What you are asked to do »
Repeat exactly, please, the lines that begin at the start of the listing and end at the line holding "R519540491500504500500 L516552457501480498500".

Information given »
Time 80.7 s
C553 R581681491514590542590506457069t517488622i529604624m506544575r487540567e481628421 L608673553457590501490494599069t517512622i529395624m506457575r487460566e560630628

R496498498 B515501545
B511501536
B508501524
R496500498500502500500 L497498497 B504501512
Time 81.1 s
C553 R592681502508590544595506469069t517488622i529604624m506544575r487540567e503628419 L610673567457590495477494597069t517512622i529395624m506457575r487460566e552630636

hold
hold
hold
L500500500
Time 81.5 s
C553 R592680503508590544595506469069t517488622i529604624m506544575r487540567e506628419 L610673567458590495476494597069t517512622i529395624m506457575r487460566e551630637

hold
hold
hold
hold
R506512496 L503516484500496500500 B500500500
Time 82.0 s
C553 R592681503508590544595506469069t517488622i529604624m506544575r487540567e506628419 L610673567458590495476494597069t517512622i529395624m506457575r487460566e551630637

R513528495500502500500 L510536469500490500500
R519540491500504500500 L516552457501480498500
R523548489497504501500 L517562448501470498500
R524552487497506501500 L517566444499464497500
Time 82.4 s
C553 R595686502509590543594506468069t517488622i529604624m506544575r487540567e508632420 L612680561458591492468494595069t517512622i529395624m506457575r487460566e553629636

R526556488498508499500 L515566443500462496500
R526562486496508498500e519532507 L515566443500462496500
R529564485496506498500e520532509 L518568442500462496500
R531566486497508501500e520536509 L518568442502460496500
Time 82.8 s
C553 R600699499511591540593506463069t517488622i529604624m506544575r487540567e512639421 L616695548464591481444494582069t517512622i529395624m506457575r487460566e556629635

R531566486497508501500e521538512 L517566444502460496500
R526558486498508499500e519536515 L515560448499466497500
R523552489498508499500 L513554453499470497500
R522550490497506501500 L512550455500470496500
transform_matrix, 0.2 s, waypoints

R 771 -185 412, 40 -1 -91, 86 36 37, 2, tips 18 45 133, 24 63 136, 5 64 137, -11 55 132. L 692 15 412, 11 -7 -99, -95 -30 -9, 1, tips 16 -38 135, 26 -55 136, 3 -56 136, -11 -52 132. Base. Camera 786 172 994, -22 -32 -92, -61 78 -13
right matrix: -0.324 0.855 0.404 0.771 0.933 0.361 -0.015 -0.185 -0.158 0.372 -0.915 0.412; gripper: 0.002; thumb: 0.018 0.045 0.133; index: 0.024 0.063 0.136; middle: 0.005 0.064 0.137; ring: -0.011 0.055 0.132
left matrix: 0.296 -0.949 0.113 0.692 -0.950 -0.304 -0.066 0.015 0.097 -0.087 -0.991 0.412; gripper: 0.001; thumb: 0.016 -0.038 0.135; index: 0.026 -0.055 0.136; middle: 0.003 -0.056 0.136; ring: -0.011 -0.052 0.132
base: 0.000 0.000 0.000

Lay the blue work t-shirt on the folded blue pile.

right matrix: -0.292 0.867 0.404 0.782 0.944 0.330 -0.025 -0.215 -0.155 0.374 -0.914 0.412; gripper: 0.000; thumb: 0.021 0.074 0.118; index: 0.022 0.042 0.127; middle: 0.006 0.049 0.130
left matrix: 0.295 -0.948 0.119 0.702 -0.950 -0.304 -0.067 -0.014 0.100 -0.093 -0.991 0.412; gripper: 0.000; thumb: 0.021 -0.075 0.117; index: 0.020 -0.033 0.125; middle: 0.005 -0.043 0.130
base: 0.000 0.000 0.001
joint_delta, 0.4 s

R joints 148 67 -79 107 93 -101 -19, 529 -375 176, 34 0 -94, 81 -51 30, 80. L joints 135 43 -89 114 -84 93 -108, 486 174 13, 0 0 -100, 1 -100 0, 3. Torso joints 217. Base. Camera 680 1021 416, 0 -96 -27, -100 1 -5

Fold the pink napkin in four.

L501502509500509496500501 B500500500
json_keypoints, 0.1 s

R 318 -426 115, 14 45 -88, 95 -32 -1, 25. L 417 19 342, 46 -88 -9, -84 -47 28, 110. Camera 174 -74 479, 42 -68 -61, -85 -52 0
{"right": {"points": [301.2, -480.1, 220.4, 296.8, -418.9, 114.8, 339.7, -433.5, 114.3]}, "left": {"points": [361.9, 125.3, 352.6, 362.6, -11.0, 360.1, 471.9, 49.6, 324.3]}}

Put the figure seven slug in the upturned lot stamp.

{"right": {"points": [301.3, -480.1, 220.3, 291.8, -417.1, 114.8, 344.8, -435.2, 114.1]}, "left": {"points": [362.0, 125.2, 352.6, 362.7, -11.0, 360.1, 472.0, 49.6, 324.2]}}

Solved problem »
Time 80.7 s
C553 R581681491514590542590506457069t517488622i529604624m506544575r487540567e481628421 L608673553457590501490494599069t517512622i529395624m506457575r487460566e560630628

R496498498 B515501545
B511501536
B508501524
R496500498500502500500 L497498497 B504501512
Time 81.1 s
C553 R592681502508590544595506469069t517488622i529604624m506544575r487540567e503628419 L610673567457590495477494597069t517512622i529395624m506457575r487460566e552630636

hold
hold
hold
L500500500
Time 81.5 s
C553 R592680503508590544595506469069t517488622i529604624m506544575r487540567e506628419 L610673567458590495476494597069t517512622i529395624m506457575r487460566e551630637

hold
hold
hold
hold
R506512496 L503516484500496500500 B500500500
Time 82.0 s
C553 R592681503508590544595506469069t517488622i529604624m506544575r487540567e506628419 L610673567458590495476494597069t517512622i529395624m506457575r487460566e551630637

R513528495500502500500 L510536469500490500500
R519540491500504500500 L516552457501480498500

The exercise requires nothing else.